If your hips are tight, your pelvis may start to tilt forward which would increase the arch in your lower back. According to Charlee Atkins, C.S.C.S., instructor at Soul Annex in New York City (3), “people focus on the hips and say their hips are tight, but we don’t always think about the fact that the lower back connects to our legs at the hip”.

Thomas Test: How Do You Know If Your Hips Are Tight?

The Thomas Test is an easy way to access if your hip flexors are tight.
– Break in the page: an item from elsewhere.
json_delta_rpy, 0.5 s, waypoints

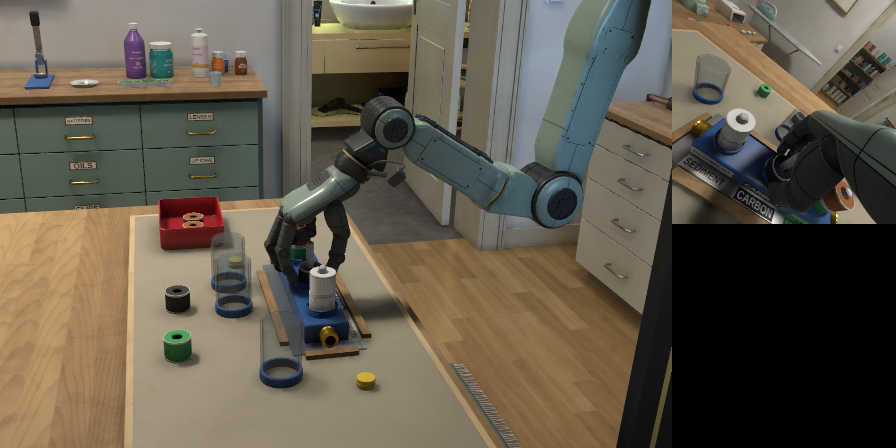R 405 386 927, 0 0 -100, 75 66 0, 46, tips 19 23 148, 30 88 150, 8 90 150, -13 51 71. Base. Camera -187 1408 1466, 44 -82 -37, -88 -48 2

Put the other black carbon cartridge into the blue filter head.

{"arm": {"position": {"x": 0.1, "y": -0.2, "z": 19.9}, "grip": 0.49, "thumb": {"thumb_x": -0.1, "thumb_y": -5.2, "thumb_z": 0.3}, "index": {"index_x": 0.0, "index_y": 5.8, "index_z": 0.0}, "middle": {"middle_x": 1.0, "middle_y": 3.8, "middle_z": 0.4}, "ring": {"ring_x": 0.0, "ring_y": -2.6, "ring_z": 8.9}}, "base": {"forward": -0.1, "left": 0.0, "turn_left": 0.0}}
  • Sit at the very edge of a bench or table and lay down.
  • Bring both knees in towards your chest.
  • Drop your left leg down with your lower back pressed against the bench. Check to see the position of your left leg.

Thomas Test Assessment

  • Tight hip flexors – If the left thigh is lifting off the bench
  • Tight quads – If your left leg is straight rather than bent at 90 degrees.
  • Tensor Fasciae Latae (TFL muscle) is tight – If your leg is abducted or angled diagonally to the side.

Takeaway

To improve hip mobility, start by identifying if it’s your hips that are tight, then add these basic hip flexor stretches to your morning and night routine. This basic routine should take you about 10 minutes to do. More articles for how to strengthen and stretch hip flexors to come!